The ratio of tracer gas constants to the bulk atmospheric gas constant (dry air on Earth) could then be computed and stored internally since those are the important numbers in the dynamics (I think).
Motivation
This does seem to square with the goals of speedy, since a desire for an exoplanet mode is mentioned on the to-do list and it definitely leans into the "play atmospheric modelling like it's LEGO" desire for flexibility. Unfortunately approximating the atmosphere with a single tracer only sounds reasonable for a subset of known planets, and I think avoiding being too Earth-centric is a noble goal.

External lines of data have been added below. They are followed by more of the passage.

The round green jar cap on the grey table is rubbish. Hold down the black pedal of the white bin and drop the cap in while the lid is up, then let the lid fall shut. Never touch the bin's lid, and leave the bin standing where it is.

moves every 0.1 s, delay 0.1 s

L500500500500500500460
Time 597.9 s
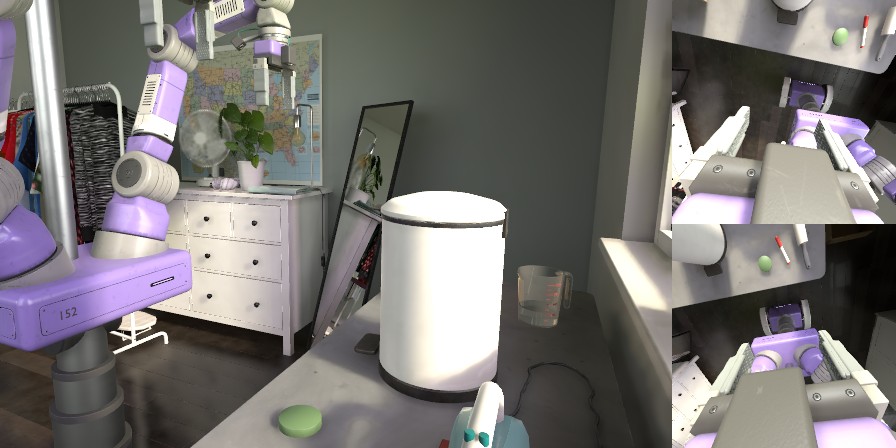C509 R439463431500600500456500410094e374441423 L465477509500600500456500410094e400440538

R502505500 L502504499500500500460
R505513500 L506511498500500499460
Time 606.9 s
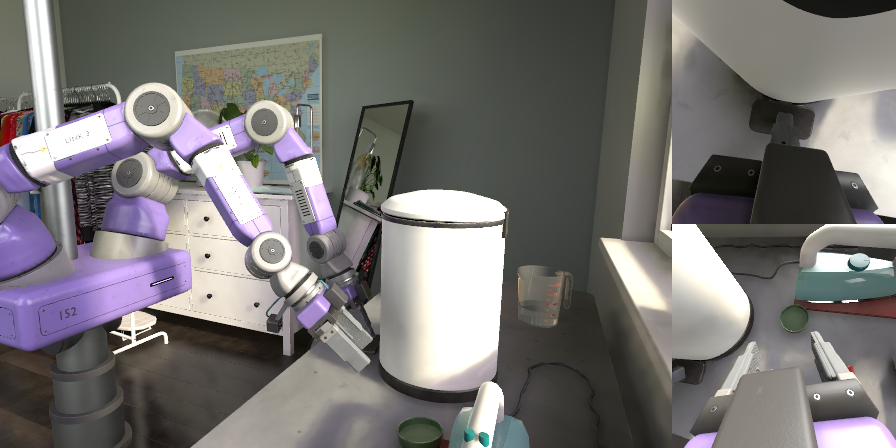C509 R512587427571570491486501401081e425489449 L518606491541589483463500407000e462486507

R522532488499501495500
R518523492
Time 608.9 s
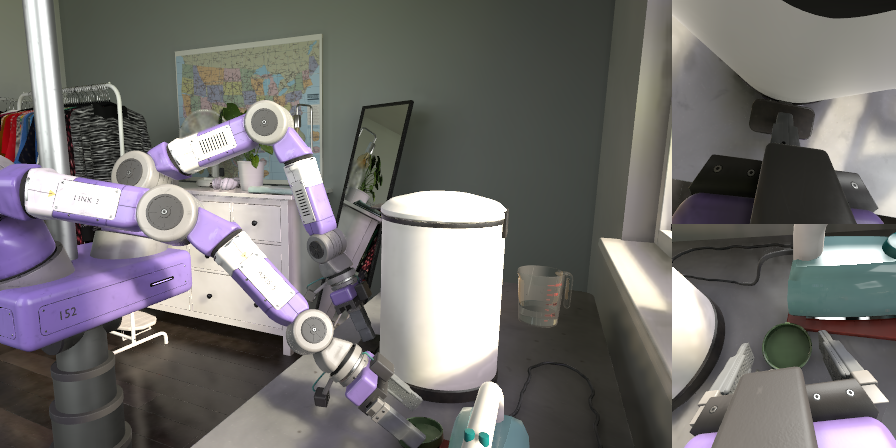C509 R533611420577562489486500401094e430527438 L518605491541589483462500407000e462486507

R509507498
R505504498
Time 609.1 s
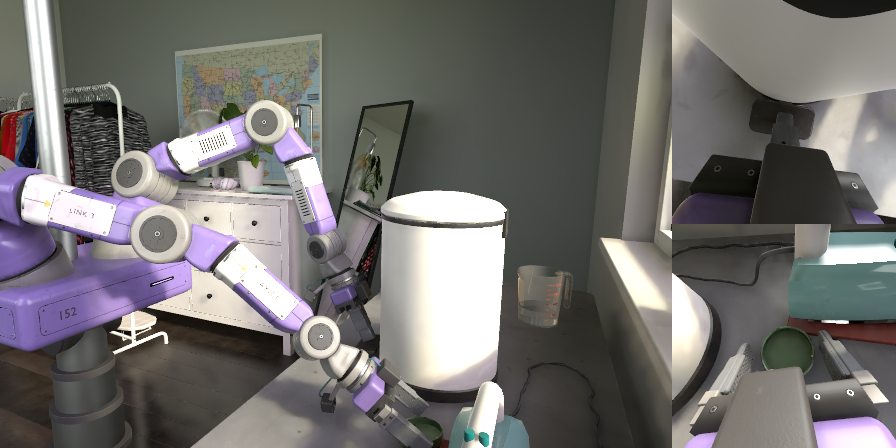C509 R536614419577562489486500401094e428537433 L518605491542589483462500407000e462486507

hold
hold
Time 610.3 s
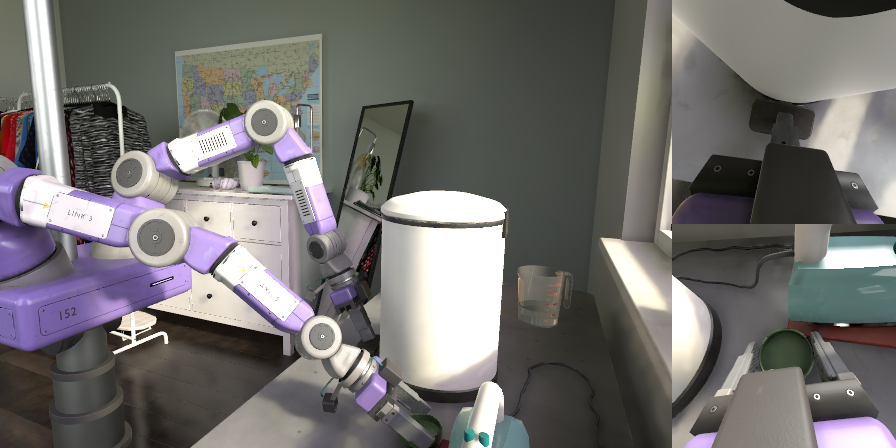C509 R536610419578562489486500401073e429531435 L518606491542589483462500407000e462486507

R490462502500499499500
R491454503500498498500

This would also assist with the statement about extending speedyweather with new parameterisations: the "we're happy to provide an interface for a complicated cloud scheme you want to attach to speedy, even if it'll live in its own repository rather than here because it's too slow and complex" statement in speedyweather's docs does rather imply that it'd be nice to just say extend AbstractCloudScheme, as opposed to the cloud parameterisation developer having to do some complicated implementation of new prognostics to the dynamical core themselves (a much higher barrier of entry since the people who study one of physics or dynamics tend to be much less familiar with the other).
As an aside, many of these worlds are smaller than Earth, so the same angular grid spacing gives you a higher effective horizontal resolution. You can make up a lot of lost performance from new tracers by the performance gain of simulating a smaller world's atmosphere. Of course the opposite is true for very large worlds unfortunately, but I'm quite interested in the smaller worlds myself!
I am willing to write code to help with this where necessary, though I suspect I'd be more useful helping write some parameterisation implementations than updating the dynamics.